One naturally turns with interest to what this distinguished German has to say about his own countrymen in America. Like Professor Münsterberg, we find him somewhat discouraged at their position; and his frank criticism has given no little offense to the Germans in Europe. He asserts that the American German soon forgets his nationality, that he shows little skill in adapting himself to his new conditions, that politically he is a factor of little importance in his adopted country (Carl Schurz being a rare exception), and that he shines only as a thrifty farmer or as a useful member of an orchestra. The childishly pleased frequenters of such banal places of entertainment as the beer-gardens of Milwaukee are hardly fitted, writes Professor Lamprecht, for success in the intellectual competition of America. He notes how easily they change their language, though he leaves it to Professor Münsterberg to make the further and subtler observation that it is “Amerikanisch,” and not English, for which they so willingly renounce their native tongue.
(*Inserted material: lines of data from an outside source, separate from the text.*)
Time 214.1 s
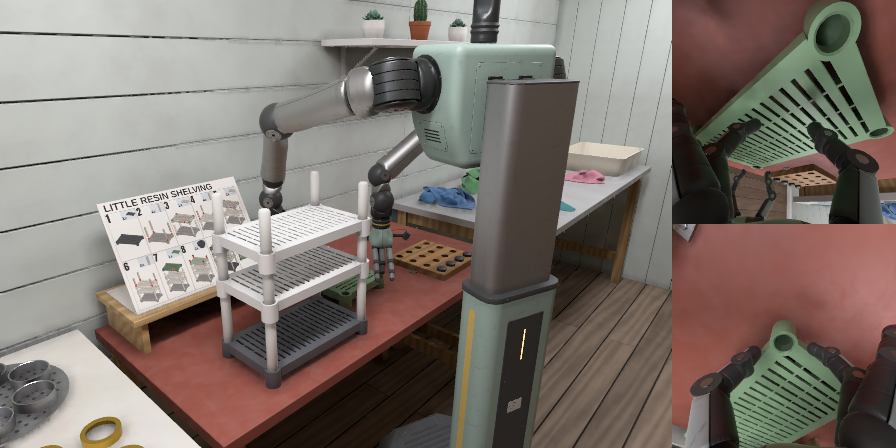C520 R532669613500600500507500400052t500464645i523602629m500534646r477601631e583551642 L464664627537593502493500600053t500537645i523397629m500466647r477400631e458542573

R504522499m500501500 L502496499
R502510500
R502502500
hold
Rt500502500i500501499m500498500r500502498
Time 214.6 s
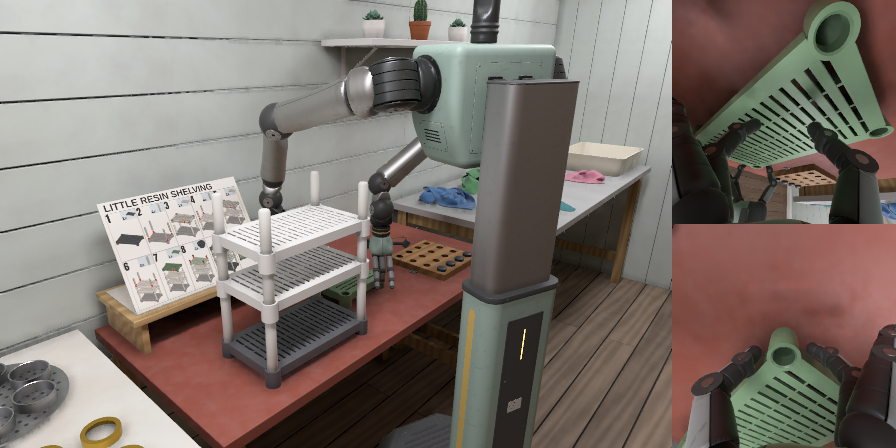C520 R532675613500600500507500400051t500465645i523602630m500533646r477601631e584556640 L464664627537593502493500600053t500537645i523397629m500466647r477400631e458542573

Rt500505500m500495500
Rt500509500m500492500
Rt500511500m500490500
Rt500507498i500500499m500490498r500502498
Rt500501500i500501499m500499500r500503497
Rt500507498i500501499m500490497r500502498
In fine, any influence that Germanism exercises upon America comes not from the German settlers but from the scholars and teachers still in the Fatherland itself.
As one who has served at least in the Landwehr of his native land, Professor Lamprecht is duly interested in matters military. It will, perhaps, astonish some to find that he considers the American a “geborener Krieger,” needing only the call of necessity to make an admirable soldier. West Point meets with enthusiastic approval, while the colored trooper is the modern reincarnation of the ancient centaur. The disgust our professor feels at the sight of a football match contrasts rather oddly with the complacency with which he looks forward to a new Seven Years’ War to give Germany her proper place among the nations.
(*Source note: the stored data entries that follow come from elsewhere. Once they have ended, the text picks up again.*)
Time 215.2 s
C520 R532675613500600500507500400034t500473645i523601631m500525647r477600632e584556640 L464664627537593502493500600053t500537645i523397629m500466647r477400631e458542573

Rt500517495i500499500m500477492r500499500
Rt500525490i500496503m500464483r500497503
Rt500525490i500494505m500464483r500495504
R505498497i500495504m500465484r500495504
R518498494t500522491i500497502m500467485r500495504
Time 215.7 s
Professor Lamprecht has the usual kind word for American architecture, but considers the rag-time melodies of the negroes to be the only truly spontaneous and indigenous form of American art. It is the duty of every American musician to have these collected and examined. Unfortunately, however, we find such authorities as Mr. Arnold Dolmetsch asserting that the rag-time melodies are simply European music as distorted by the negro brain. And thus in music, too, we should have to admit that the United States is in the position which Professor Lamprecht assigns to it generally, namely, that of having as yet produced no indigenous culture. Civilization the country has, to a large extent, but culture, in the sense of originating works of universal, peculiar, and enduring value, not yet.
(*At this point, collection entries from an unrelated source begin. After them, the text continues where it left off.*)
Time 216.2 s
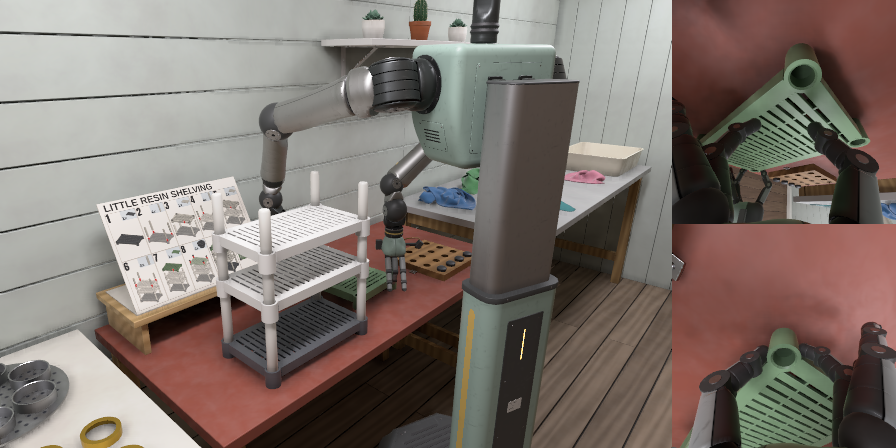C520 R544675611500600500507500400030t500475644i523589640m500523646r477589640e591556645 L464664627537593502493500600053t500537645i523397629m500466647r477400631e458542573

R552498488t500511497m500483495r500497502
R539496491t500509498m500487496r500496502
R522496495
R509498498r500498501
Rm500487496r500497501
Unpretending both in size and style, the little book of American Impressions7 published by the German dramatist, Ludwig Fulda, is certainly one of the most genial and open-minded of its kind. Here we find the culture of the Old World sitting at the feet of Columbia and frankly willing to learn all that enterprising youth can teach to dilatory age. Like a grandmother whose wisdom is superior to proverbs, he recognizes that much may be gained from the suckling among the nations. So far does he carry his enthusiasm in this matter that he seriously proposes, not only that German students should be encouraged to spend a year or two at Harvard or Yale, but also, and even especially, that German girls should be sent to American colleges to acquire a touch of the intellectual independence and charming vital freshness which prevail in Bryn Mawr, Radcliffe, and Wellesley. The time has evidently come in his opinion for a Prix de New York or a Prix de Boston, which would in its way be at least as valuable as its forerunner, the Prix de Rome. And his judgment on this and other points is all the more worthy of respect because he clearly recognizes and discounts the limitation of its value imposed by the brevity of his stay in America, and the fact that his intercourse was preëminently with the educated class.
He is greatly delighted with the racial and spiritual relationship between Germany and America; but possibly the Briton and the Frenchman may object to his confident assumption that the future of the world’s culture depends on the intellectual rivalry and kinship of Bruder Hans and Brother Jonathan. His treatment of the German-American is somewhat gentler than that of Professor Lamprecht; but he also has to confess that his countrymen in the United States can hardly be said to have taken a place corresponding to their numbers, and he recognizes that the German element can look forward to no independent future. He notes that the children of German settlers actually acquire the German language through the medium of English; and he is naturally horrified to find his kinsmen using such barbarous AngloGerman as “ ich gleiche es ” for “ I like it,” and “ich habe einen kalten gefangen” for “I have caught a cold.” He is philosophically resigned to the fact that the German-American would fight for the Stars and Stripes even against the Prussian Eagle, and finds it all right that a man should stick to the country of his adoption just as a man should champion his wife against his blood relations. On this whole question he gives some excellent advice to the Germans of the Fatherland. Herr Fulda’s catholic admiration for American things includes the educational system, the absence in the streets of beggars and soldiers, the exuberant hospitality, the Flat-Iron Building, the comfort of railway traveling and the civility of his fellow passengers, the absence of hacked or beer-sodden faces among university students, the delicious Indian summer, and President Roosevelt. He has even a good word to say for the interviewer, whose prototype he finds in Socrates. In the field of art he praises not only the architectural efforts of America, but also its Rookwood pottery and Tiffany glass; and he meets the charge of the lack of independence in American art by pointing out that even in Europe no national art was ever evolved in isolation. The time for the flowering of American art is still to come.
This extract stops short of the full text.